Es wurden Wetten abgeschlossen, wann er wieder einmal fliegen würde. Aber er blieb bei der ihm angeborenen Bewegungsweise. Wieso er einmal geflogen war, blieb rätselhaft. Tierpsychologen

vermuteten, der Fisch habe bei seinem spektakulären Flug unter dem Einfluss von Hypnose

gestanden. Andere argwöhnten, er sei mit bewusstseinserweiternden Drogen gefüttert worden,

worauf er unter der Suggestion, ein Vogel zu sein, wahnsinnige Kräfte entwickelt habe. Übersinnliche Fähigkeiten wurden Phoenix auf einem Esoterik-Kongress zugesprochen, wo man davon

überzeugt war, dass sein Astralkörper unter dem Einfluss einer günstigen Sternkonstellation

die Gesetze der Schwerkraft aufgehoben und Phoenix zu einer, wenn auch kurzfristigen, Elevation

verholfen habe. Computerfachleute errechneten aerodynamische Kurven, simulierten den Flug des

Fisches, stießen aber immer wieder an die Grenzen mathematisch-physikalischer Gesetze. Indes

diskutierten im Vatikan zu Rom angesehene Theologen, ob man den Flug des Wasserwesens nicht

als ein Wunder anerkennen solle, zumal bereits in frühchristlicher Zeit der Fisch als ein Symbol

für den Glauben gegolten habe. Tier- und Umweltschützer hingegen veranstalteten Protestaktionen

gegen den Rummel um Phoenix. Tausende gingen auf die Straße und forderten mit Sprechchören

und auf Transparenten: “Freiheit für Goldy!”. Kurz und gut: Um Phoenix und seinen sensationellen

Flug ging es nicht nur in der Regierungserklärung des Premierministers, um ihn rissen sich

Werbeagenturen und Sponsoren, T-Shirts mit seinem aufgedruckten Emblem gingen weg wie

warme Semmeln, es gründeten sich Phoenix-Fan-Clubs, Phoenix-Aktien waren der große Renner,

um die Filmrechte gab es Prozesse, ja es soll fanatische Verehrer gegeben haben, die seinen Flug nachahmen wollten. Nur wenige überlebten.

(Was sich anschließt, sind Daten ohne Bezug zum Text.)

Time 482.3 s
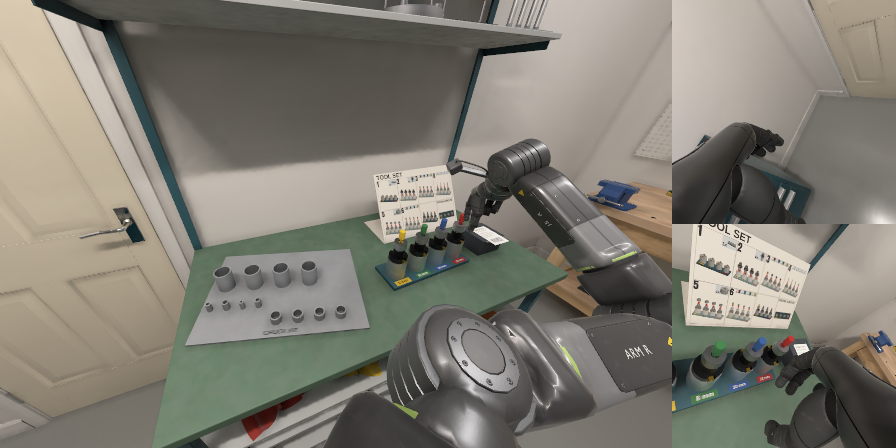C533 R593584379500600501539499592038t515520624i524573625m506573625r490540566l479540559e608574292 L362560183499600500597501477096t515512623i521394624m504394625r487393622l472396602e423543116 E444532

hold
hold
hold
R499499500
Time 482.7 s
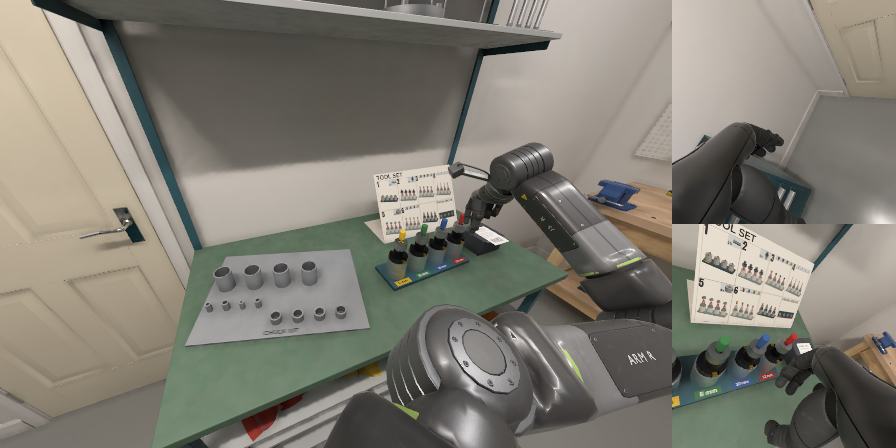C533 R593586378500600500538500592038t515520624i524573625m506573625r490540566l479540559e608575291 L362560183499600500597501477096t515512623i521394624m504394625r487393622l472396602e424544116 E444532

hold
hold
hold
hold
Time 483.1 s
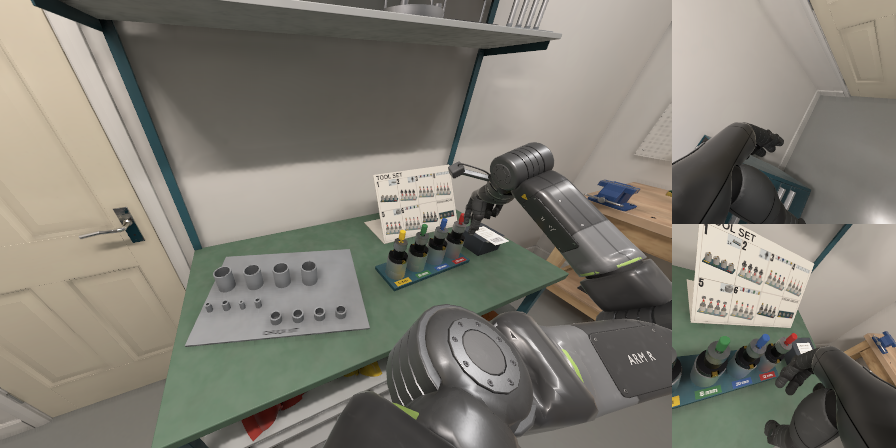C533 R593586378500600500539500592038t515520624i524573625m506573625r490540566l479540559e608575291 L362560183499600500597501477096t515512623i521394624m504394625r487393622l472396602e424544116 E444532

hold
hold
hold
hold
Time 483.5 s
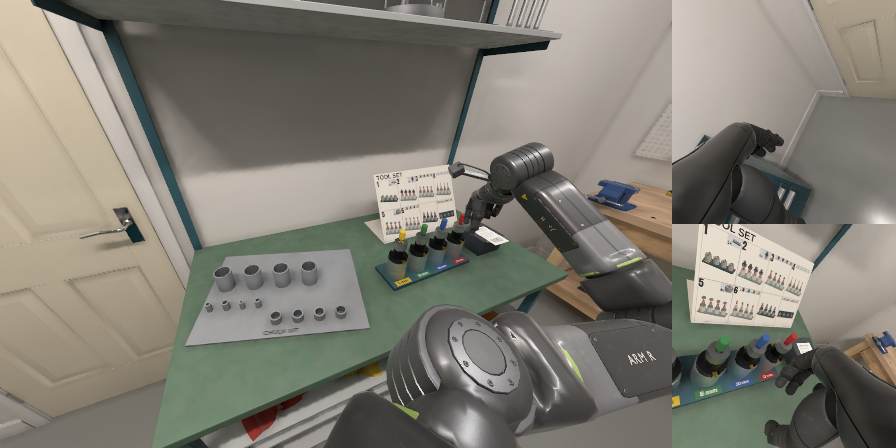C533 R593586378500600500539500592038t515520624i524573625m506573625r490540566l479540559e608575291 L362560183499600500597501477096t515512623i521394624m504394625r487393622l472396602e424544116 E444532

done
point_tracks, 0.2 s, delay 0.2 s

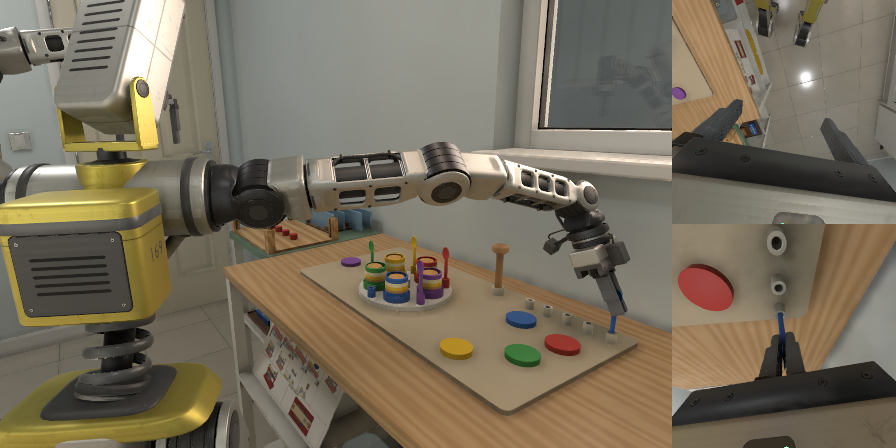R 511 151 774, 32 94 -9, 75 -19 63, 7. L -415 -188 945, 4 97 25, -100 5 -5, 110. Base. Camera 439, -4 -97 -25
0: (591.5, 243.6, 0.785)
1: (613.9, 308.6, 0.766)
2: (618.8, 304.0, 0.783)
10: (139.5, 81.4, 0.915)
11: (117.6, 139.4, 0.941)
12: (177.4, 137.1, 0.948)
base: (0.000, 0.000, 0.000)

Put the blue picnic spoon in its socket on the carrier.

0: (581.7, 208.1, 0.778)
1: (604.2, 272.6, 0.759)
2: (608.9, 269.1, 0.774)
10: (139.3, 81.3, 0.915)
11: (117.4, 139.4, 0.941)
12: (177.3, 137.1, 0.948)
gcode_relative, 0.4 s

Das alles ging an Phoenix spurlos vorbei. Er drehte seine Runden im Luxusaquarium und wurde

immer fetter. Und während sich die Theorien um seinen Flug überschlugen, saß der junge

Phoenix-Entdecker Edward Wishwash eines Tages mit seinem Nachbarn, dem Frührentner und

Hobbygärtner William Laughloud, beim Whisky und vernahm dessen Version der Geschichte,

auf die noch keiner gekommen war. Es erschien den beiden Gentlemen indes vernünftig, sie für

sich zu behalten. Nie würden sie es übers Herz bringen, den Mythos um Phoenix zu zerstören.

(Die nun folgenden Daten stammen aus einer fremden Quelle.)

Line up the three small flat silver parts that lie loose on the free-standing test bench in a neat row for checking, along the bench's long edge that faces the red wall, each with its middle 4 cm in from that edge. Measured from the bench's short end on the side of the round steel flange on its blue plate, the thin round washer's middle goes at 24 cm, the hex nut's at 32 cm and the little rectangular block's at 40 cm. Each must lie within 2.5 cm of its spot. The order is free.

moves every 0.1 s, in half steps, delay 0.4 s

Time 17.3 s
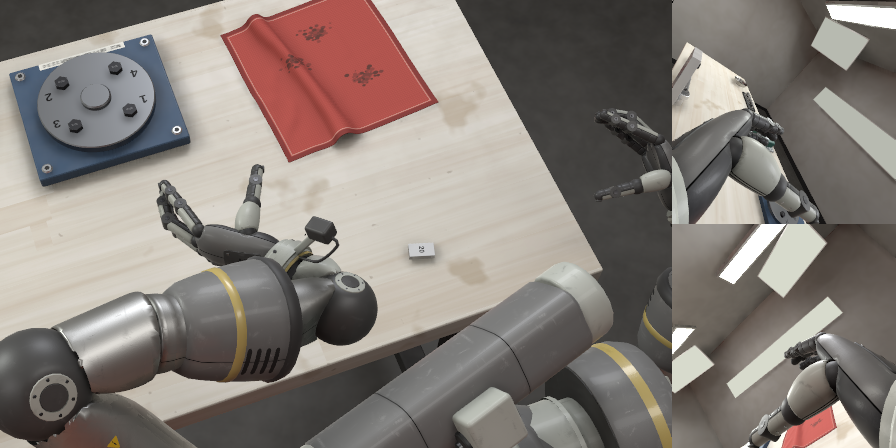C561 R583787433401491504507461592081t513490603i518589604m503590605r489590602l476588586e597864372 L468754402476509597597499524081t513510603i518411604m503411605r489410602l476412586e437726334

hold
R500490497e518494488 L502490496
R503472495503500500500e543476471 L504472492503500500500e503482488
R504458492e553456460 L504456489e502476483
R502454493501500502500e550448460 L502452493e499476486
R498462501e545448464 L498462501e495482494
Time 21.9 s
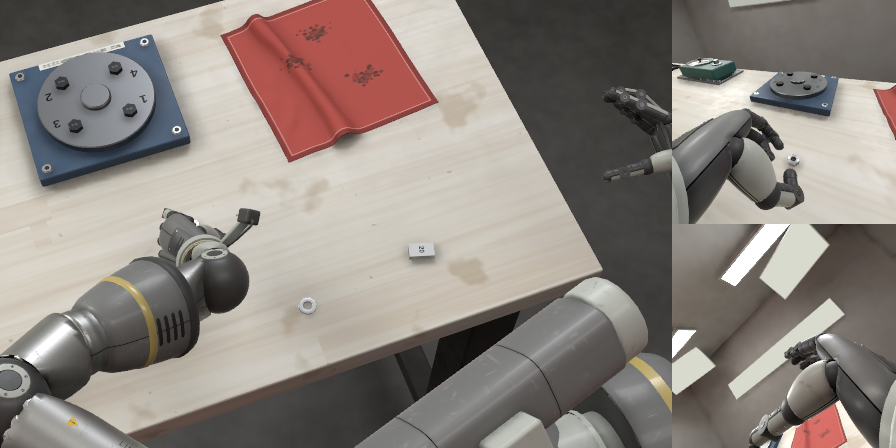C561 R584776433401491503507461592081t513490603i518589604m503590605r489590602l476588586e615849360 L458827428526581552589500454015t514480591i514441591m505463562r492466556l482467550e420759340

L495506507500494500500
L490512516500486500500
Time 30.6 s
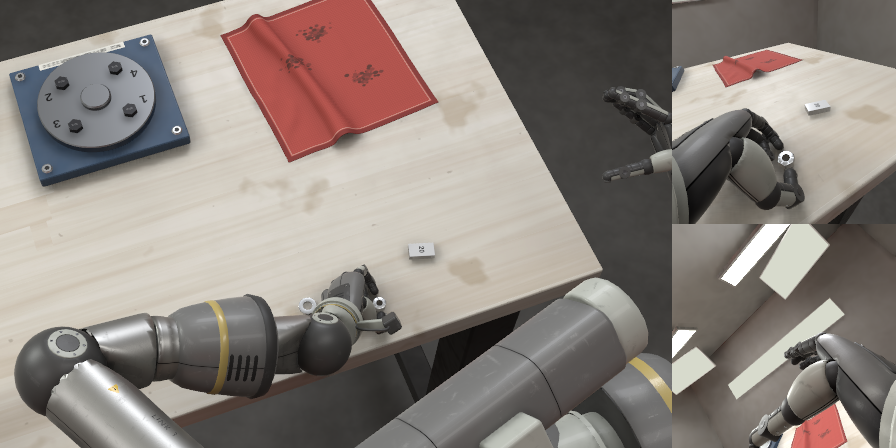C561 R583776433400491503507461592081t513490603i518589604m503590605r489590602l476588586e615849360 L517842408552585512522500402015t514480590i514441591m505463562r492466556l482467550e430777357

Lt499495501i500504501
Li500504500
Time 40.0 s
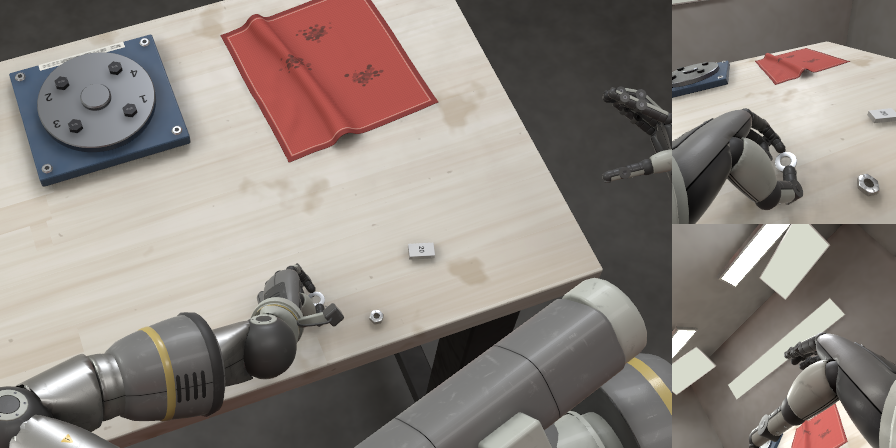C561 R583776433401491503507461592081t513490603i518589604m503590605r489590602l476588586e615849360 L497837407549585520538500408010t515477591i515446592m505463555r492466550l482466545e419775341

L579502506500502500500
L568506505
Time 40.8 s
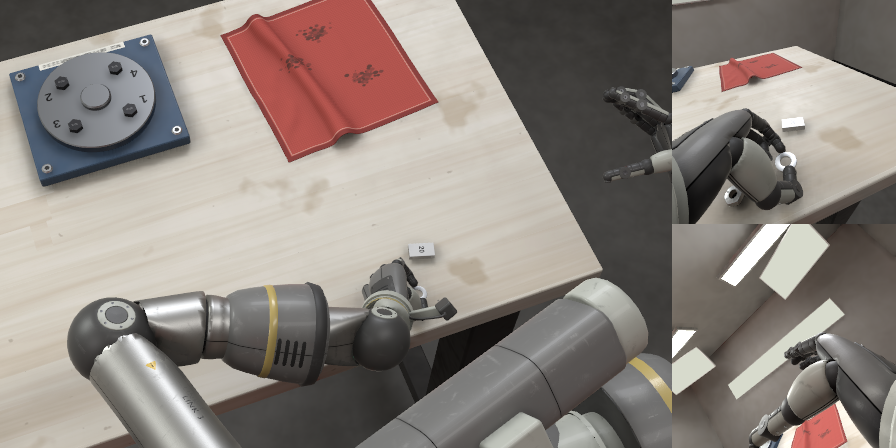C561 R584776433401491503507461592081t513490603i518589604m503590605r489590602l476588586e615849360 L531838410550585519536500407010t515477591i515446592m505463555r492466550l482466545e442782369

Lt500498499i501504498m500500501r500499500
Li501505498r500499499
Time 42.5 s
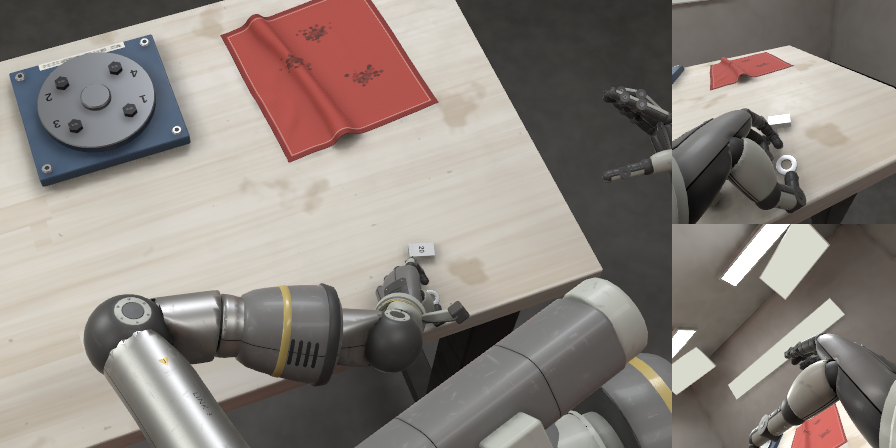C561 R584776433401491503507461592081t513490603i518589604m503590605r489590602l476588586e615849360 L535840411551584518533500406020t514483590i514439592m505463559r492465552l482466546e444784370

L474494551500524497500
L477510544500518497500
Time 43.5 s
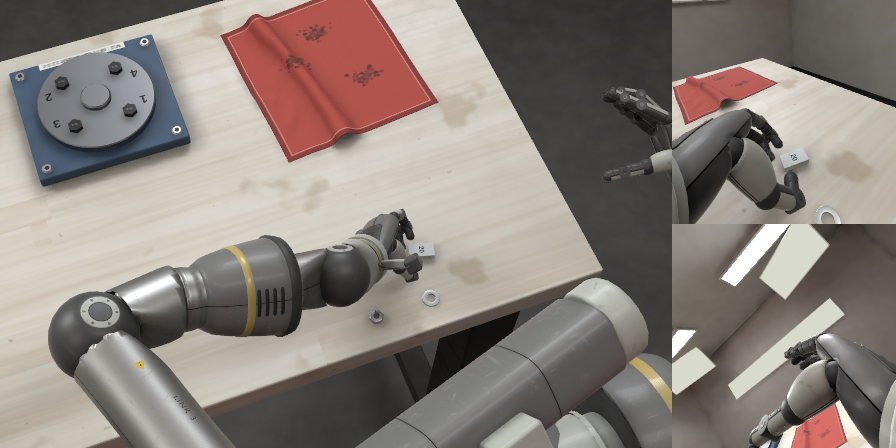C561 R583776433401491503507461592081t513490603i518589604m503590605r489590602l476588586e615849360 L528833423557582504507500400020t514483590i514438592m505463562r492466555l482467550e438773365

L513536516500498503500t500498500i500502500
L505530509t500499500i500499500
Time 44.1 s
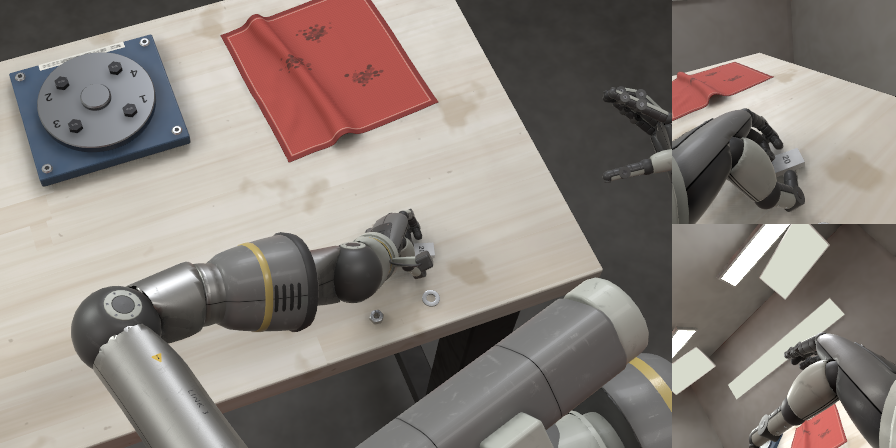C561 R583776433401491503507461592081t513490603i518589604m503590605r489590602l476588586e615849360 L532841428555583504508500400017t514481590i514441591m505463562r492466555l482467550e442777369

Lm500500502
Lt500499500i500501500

Auch wollte man nicht Tausende von Schulkindern enttäuschen, die Tag für Tag mit ihren

Lehrern zu Goldy pilgerten, um das Staunen zu lernen.

Phoenix und mit ihm die ganze Goldfischspezies wurde zum Tier des Jahrhunderts ernannt.

Er starb noch vor der Milleniumswende an Überfütterung, wurde betrauert, präpariert und im

Museum of Natural History ausgestellt. Mr. Wishwash‘s Haus in Northampton steht heute unter Denkmalschutz, die Statue davor zeigt Phoenix überlebensgroß in Bronze gegossen.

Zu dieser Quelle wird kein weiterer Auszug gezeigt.